If Miller or Bud Had Their Way.....

Thursday, April 13, 2006

Miller, Miller High Life, Miller Lite, Miller Genuine Draft, MGD Lite, Icehouse, Budweiser, Bud Light, Bud Select, Bud Dry, Bud Ice, Bud Ice Light, Michelob.....what do they all have in common?

They are all light lager. They are all made the same way, with the same adjuncts, using lager yeast, cold fermented and cold filtered. The point is that between Anheuser-Busch and Miller Brewing Company, there are more than 50 individual products, all of which are exactly the same thing.

Through aggressive marketing campaigns, the two giants have convinced us that each product is a new, different and compelling option. They have given each of their beers a different character and appeal, and to huge success. People swear that there is significant taste differences even between Bud Lite and Miller Lite to the point where they 'swear by' one or the other.

Before you think this is simply a tirade against the brewing giants....

Look at our options in Iran. We really one have one option; one self-fulfilling prophecy.

One of today's lead stories in the Washington Post is "Iran's Defiance Narrows U.S. Options for Response." Paragraph after paragraph, while complaining that "no other option exists" but to essentially 'live with the situation[paraphrased]' seems to make overtures for war, because it presents 'living with it' as essentially unacceptable to any reasonable human being. Sort of like "do want this lovely golden lollypop with honey and ponies that tastes like strawberrys dipped in chocolate and champagne that will make you $1,000,000 or that other hard candy over there?"

Consider the last paragraph of the article, taken within context of the tone of the entire article itself:

"We've been trying coercive diplomacy and the Iranians have just sent a very clear message: 'Nice try, it just won't work,' " said Clifford Kupchan, an analyst at the Eurasia Group. "The only diplomatic option we haven't tried" is to cut a deal directly. "We might as well try putting everything on the table."


Take that quote in context with:

"Their Plan A is to put incremental pressure on Iran so it will cave," said retired Air Force Col. P.J. Crowley, a National Security Council aide under President Bill Clinton who now works at the liberal Center for American Progress. "And there is no Plan B."


Bush's chief political adviser, Karl Rove, complained during an appearance yesterday in Houston that it is hard to find a diplomatic resolution because Ahmadinejad "is not a rational human being."


That has left Bush with few attractive alternatives. "At this point, your options seem to be not good and scarce," said Ray Takeyh, a senior fellow at the Council on Foreign Relations. "Your other option is living with it . . . and I think that's what will happen."

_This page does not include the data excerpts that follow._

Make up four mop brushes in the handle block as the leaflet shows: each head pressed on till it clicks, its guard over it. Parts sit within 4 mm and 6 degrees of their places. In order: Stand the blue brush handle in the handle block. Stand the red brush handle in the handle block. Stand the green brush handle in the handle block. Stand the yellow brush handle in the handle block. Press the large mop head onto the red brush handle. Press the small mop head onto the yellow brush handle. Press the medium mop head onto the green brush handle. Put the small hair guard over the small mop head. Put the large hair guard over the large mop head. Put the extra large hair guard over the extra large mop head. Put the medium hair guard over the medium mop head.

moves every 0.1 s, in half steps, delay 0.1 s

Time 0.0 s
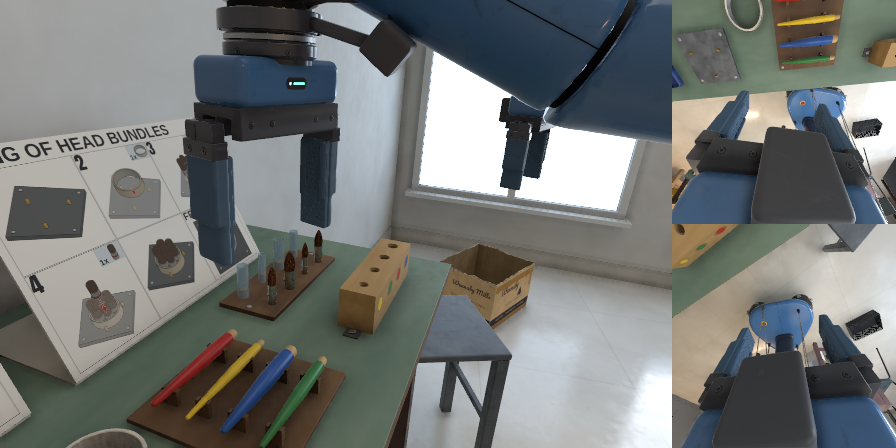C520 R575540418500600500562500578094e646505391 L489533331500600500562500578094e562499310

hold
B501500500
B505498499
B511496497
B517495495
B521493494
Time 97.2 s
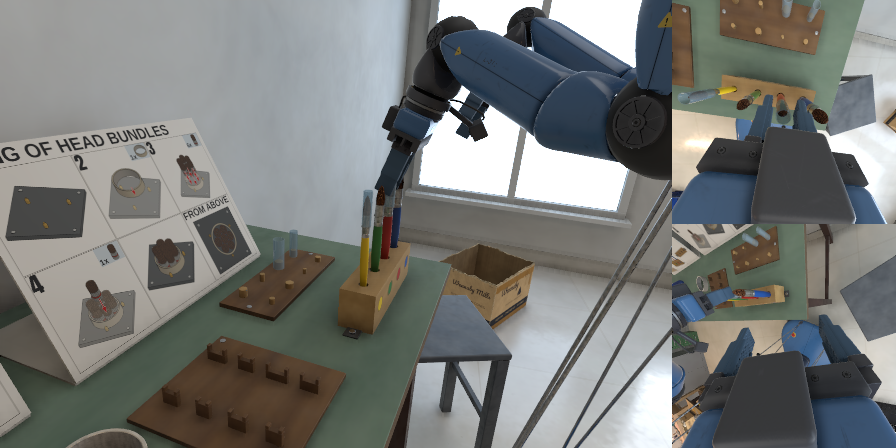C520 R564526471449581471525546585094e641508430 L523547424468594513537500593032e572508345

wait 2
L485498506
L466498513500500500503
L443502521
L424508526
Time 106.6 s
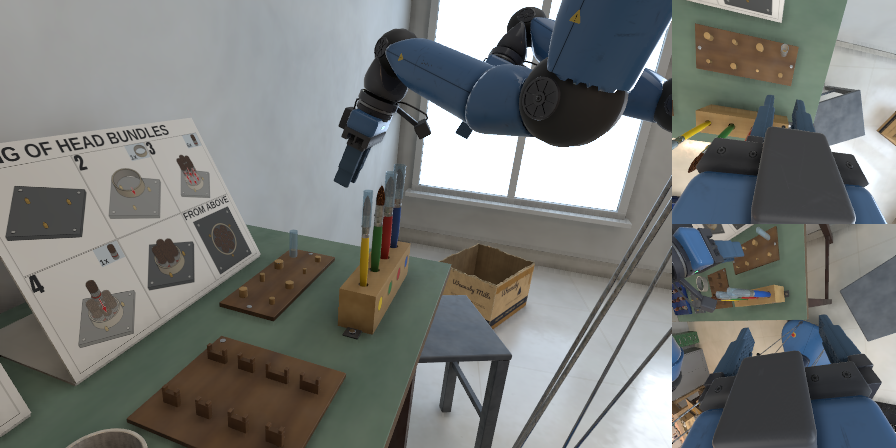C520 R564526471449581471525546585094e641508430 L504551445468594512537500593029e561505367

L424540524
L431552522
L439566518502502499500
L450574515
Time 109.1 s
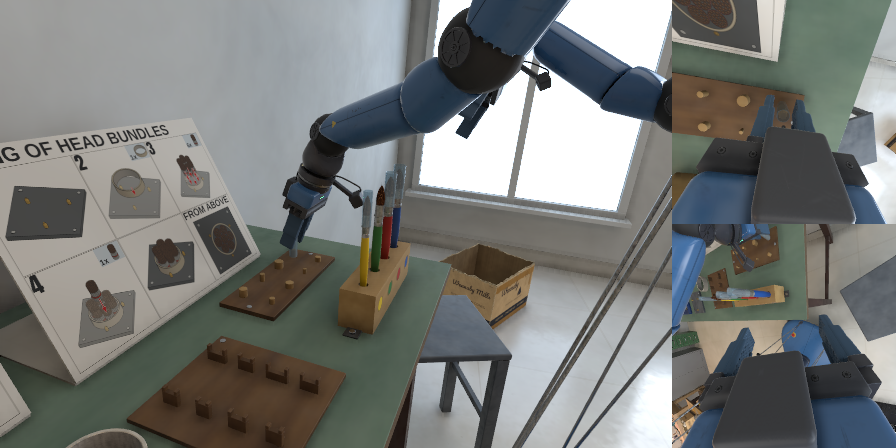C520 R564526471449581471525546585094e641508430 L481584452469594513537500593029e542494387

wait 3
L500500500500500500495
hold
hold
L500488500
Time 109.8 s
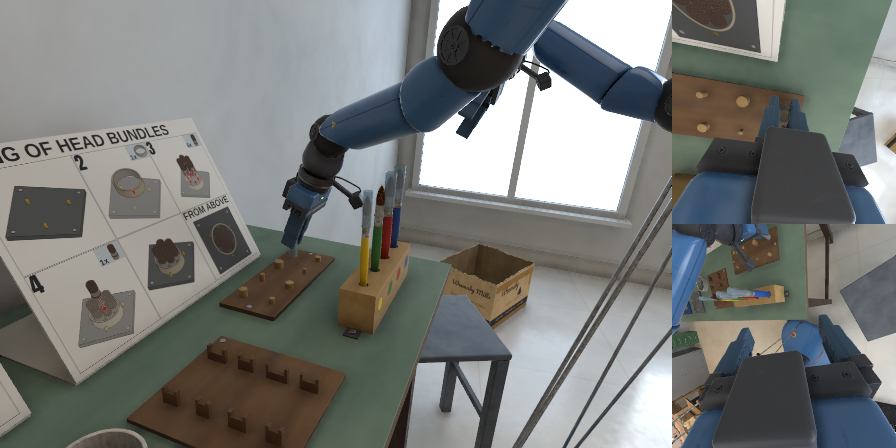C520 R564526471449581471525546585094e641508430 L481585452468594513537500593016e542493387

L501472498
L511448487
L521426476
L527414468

While the article, then, ends with a statement about putting all of the options on the table, the rest of the article hints that really, there are no other options. Certainly other options exist, and they are pointed out in the article. But Dick Haass points out here what each of those options ends up with:

If Iran violated the terms, he [former Bush State Department Official Richard Haass] said on the Web site of the Council on Foreign Relations, where he is president, the deal would spell out consequences including sanctions and "conceivably military force."


And there it is. Be it Miller, Bud, or whatever, we appear to have options via aggressive marketing. But at the end of the day, what options do we really have? Or more to the point, what options are we actually given?

1 comments:

Anonymous,  8:52 PM  

What does that have to do with beer?